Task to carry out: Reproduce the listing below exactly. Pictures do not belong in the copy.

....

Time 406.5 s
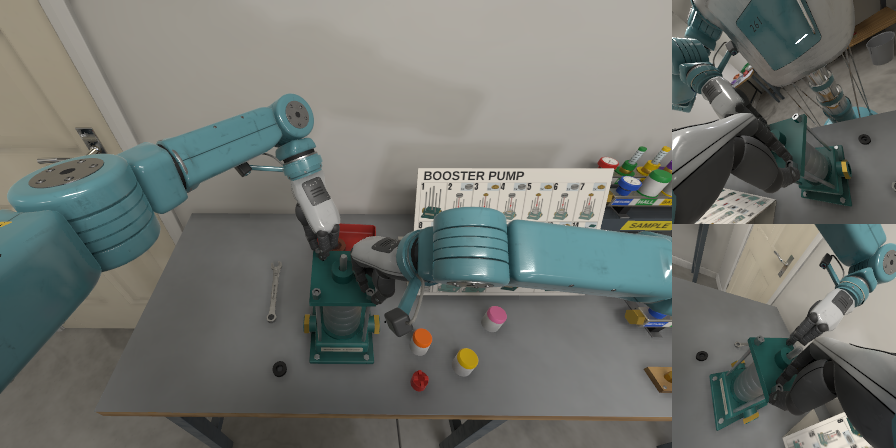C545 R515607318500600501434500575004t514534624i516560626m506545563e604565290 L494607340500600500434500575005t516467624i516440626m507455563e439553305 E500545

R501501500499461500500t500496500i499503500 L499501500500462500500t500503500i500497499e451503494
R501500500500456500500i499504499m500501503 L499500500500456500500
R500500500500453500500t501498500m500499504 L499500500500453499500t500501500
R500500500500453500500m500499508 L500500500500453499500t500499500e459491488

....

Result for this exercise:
Time 406.5 s
C545 R515607318500600501434500575004t514534624i516560626m506545563e604565290 L494607340500600500434500575005t516467624i516440626m507455563e439553305 E500545

R501501500499461500500t500496500i499503500 L499501500500462500500t500503500i500497499e451503494
R501500500500456500500i499504499m500501503 L499500500500456500500
R500500500500453500500t501498500m500499504 L499500500500453499500t500501500
R500500500500453500500m500499508 L500500500500453499500t500499500e459491488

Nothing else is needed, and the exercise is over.